Thread: the correct syntax for ''char'' type

  1. #1
    Registered User
    Join Date
    Feb 2005

    Question the correct syntax for ''char'' type

    hi have to make a simple calculator for my prog course but the teacher didn't give the explanation about the char type

    so my prog will look like this
    int main (void) 
        float a,b,c;
        char operation[1];
        printf("Calculatrice de base\n entre les operation sous la forme a () b");
        printf("\n + (addition)             *");
        printf("\n - (soustraction)         *");
        printf("\n * (multiplication)       *");
        printf("\n / (division)             *");
        printf("\n t (terminer le programme)*");
        if (operation=='+')
            printf("\n %f + %f = %f",a,b,(a+b));
        if (operation=='-')
           printf("\n %f - %f = %f",a,b,(a-b));
        if (operation=='*')
           printf("\n %f * %f = %f",a,b,(a*b));
        if (operation=='/')
           {if (b==0)
            printf("division pas 0 impossible !!!");
            else printf("\n %f / %f = %f",a,b,(a/b));
        if (operation=='t')
            return 0;
        return 0; 

    [Warning] comparison between pointer and integer

    at each ''if''

    i don't want you to programm it but can you tell me the correct way to write the char declaration and if i can do a comparison with char like i did if yes, how to do it correctly

  2. #2

    The char data type is a single byte, capable of holding one character in the local character set. Your implementation, however, represents a character array. Arrays are a series of elements (variables) of the same type placed consecutively in memory that can be individually referenced by adding an index to a unique name.

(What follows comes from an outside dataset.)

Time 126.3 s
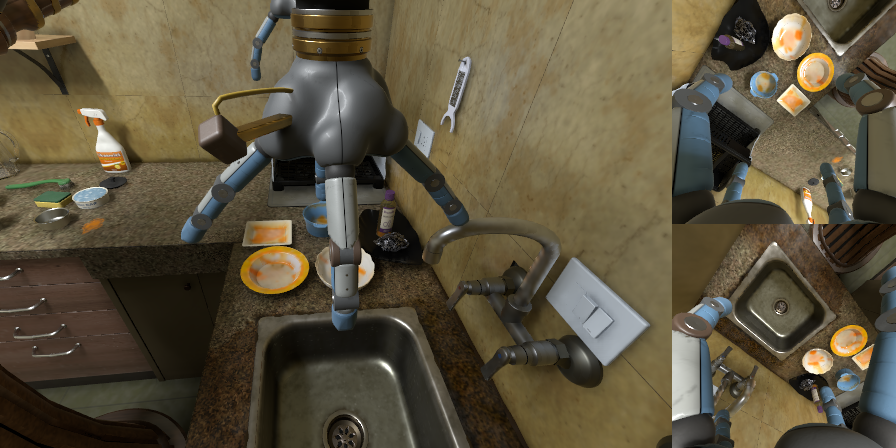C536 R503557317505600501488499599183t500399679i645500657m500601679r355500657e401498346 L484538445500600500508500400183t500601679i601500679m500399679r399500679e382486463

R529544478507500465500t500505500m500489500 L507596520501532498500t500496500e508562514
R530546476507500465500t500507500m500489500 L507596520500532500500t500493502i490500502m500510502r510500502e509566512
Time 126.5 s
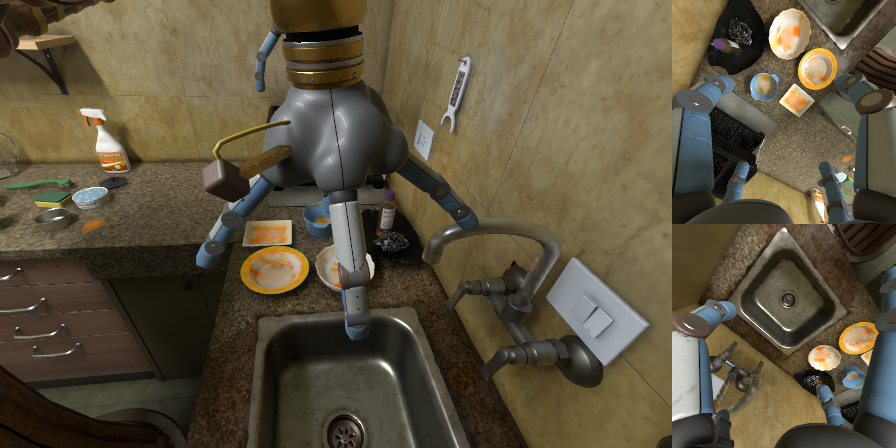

    That means that, for example, we can store 5 values of type char without having to declare 5 different variables each with a different identifier. Instead, using an array we can store 5 different values of the same type, char for example, with a unique identifier.
    char item[5];
    Index    Position
    item[0]  First
    item[1]  Second
    item[2]  Third
    item[3]  Fourth
    item[4]  Fifth
    These are numbered from 0 to 4 since in arrays the first index is always 0, independently of its length. Thus, your implementation should become clear why your compiler returns a warning:
    if (operation=='+')
    Your character array operation is being checked against a single byte. Rather, you should keep the comparisions within the same boundaries:
    char operation;
    scanf("%c", &operation);
    If you want to use an array, you can do the following while subscripting your arrays, [0], [1], etc...

    - Stack Overflow
    Segmentation Fault: I am an error in which a running program attempts to access memory not allocated to it and core dumps with a segmentation violation error. This is often caused by improper usage of pointers, attempts to access a non-existent or read-only physical memory address, re-use of memory if freed within the same scope, de-referencing a null pointer, or (in C) inadvertently using a non-pointer variable as a pointer.